Find a ring that contain $\mathbb{Q}$ as a group and has solution for $x^2 \equiv 2$ but no solution to $x^2 \equiv 3$ I have the following question :
Find a ring that contain $\mathbb{Q}$ as a group and has solution for $x^2 \equiv 2$ but no solution to $x^2 \equiv 3$
Hint : Start from $\mathbb{Q}[x]$
I really don't know how to approach this, how to force that $x^2 \equiv 3$ has not solution???
This is what I did - I don't know if its right
Maybe if I choose $I=x^2-2$? I think its an ideal since no root since there is no such $x\in \mathbb {Q}$ such that $x^2-2=0$, 
Yet how that implies solution for $x^2 \equiv 2$? what about no solutions for $x^2 \equiv 3$?
Any help will be appreciated.
 A: Your attempt is indeed fruitful. If you define $R=\Bbb Q[x]/I$, where $I=(x^2-2)$, then $$(x+I)^2 = x^2+I = (x^2+I) - (x^2-2+I) =2+I$$ so you have solution to $x^2=2$. Note that $\Bbb Q$ is embedded in $R$ via $q\mapsto q + I$ and that this is "sort of cheating". We literally defined $R$ so it will have this root. 
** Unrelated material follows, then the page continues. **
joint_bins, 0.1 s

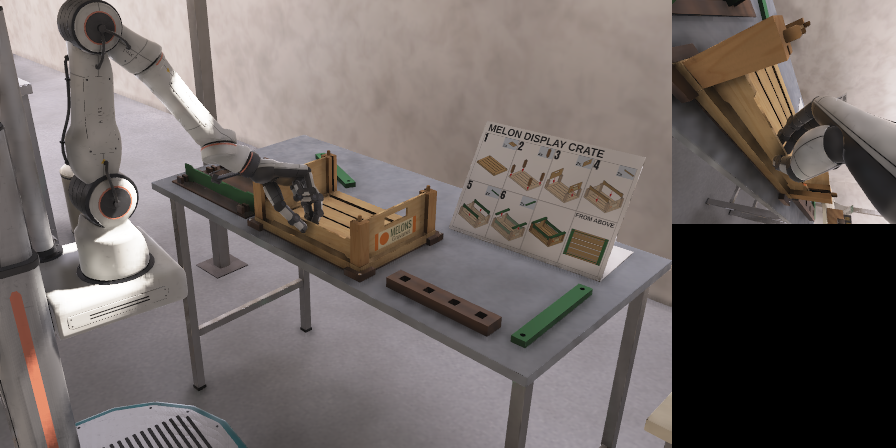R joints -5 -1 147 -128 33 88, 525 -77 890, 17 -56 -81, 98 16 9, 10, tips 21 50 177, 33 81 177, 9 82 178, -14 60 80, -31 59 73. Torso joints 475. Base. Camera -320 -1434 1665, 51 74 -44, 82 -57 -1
To show that there are no solutions to $x^2=3$, first note that every element of $R$ can be uniquely written as $ax + b+I$, $a,b\in\Bbb Q$. Existence follows from Euclidean division: if you have $f(x)+I\in R$, then $f(x) = q(x)(x^2-2) + r(x)$, with $\deg r \leq 1$ and $f(x)+I = r(x)+I$. Uniqueness follows from degree argument:
$$ax + b + I = a'x + b' + I \iff (a-a')x+(b-b')\in I$$
but there are no polynomials of degree $0$ or $1$ in $I$, thus $(a-a')x+(b-b)$ is zero polynomial.
Now,
$$(ax+b+I)^2 = a^2x^2+2abx+b^2 + I = 2abx+b^2+2a^2 + I$$
and you can easily check that system
\begin{align}
2ab &= 0\\
2a^2+b^2 &= 3
\end{align}
has no rational solutions.
Alternatively, you can prove that $R\cong \Bbb Q[\sqrt 2] = \{a+b\sqrt 2\mid a,b\in\Bbb Q\}$, which contains $\sqrt 2$, but does not contain $\sqrt 3$.
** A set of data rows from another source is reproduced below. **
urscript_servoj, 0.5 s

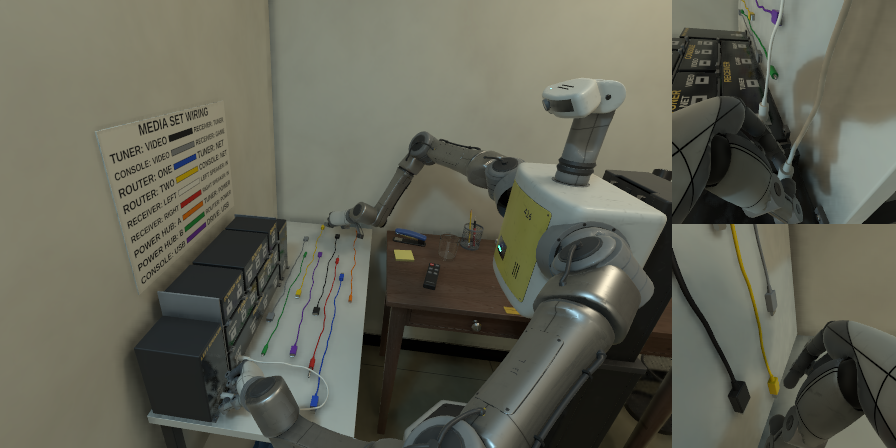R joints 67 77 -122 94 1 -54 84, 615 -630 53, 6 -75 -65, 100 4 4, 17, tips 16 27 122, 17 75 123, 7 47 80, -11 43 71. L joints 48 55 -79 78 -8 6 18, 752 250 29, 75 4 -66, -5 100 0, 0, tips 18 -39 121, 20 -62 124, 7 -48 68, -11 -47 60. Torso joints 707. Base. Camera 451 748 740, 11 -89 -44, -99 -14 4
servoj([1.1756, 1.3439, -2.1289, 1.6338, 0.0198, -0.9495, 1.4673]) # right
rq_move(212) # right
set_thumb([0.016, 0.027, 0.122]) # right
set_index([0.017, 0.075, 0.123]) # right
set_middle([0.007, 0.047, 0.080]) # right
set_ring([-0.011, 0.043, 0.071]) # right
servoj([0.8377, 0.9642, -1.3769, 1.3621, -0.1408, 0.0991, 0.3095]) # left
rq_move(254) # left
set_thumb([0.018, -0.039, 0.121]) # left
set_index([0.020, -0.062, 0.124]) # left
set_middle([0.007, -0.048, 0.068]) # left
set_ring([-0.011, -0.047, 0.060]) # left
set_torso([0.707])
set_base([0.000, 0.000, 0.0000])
A: You have the right idea. The ideal $(x^2 - 2) \subseteq \mathbb{Q}[x]$ is maximal and so $R = \frac{\mathbb{Q}[x]}{(x^2-2)}$ is a field. 
Note that $R \cong \{ a + b \sqrt{2} \ | \ a,b \in \mathbb{Q} \}$ and $\mathbb{Q} \subseteq R$.
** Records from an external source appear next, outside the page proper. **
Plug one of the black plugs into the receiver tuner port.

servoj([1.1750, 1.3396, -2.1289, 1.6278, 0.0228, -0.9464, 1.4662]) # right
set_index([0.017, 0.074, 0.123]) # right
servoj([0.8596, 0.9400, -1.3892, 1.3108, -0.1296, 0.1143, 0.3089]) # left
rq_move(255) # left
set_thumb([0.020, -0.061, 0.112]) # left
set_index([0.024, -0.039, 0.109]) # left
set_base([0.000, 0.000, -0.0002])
Suppose that $\sqrt{3} \in R$. Then there exist $a,b \in \mathbb{Q}$ such that
$$\sqrt{3} = a + b\sqrt{2}.$$
We now seek a contradiction.

Case 1: $a = 0$
I'll leave this to you.

Case 2: $b = 0$
I'll leave this to you.

Case 3: $a,b \neq 0$
If you square both sides of that equation and rearrange, you get:
$$ 3 - a^2 - 2b^2 = 2ab \sqrt{2}.$$
This implies that $$\sqrt{2} = \frac{3-a^2-2b^2}{2ab} \in \mathbb{Q}_.$$
So we arrive at a contradiction. 

Thus $\sqrt{3} \notin R$. Obviously neither is $-\sqrt{3}$. So $x^2-3$ has no roots in $R$.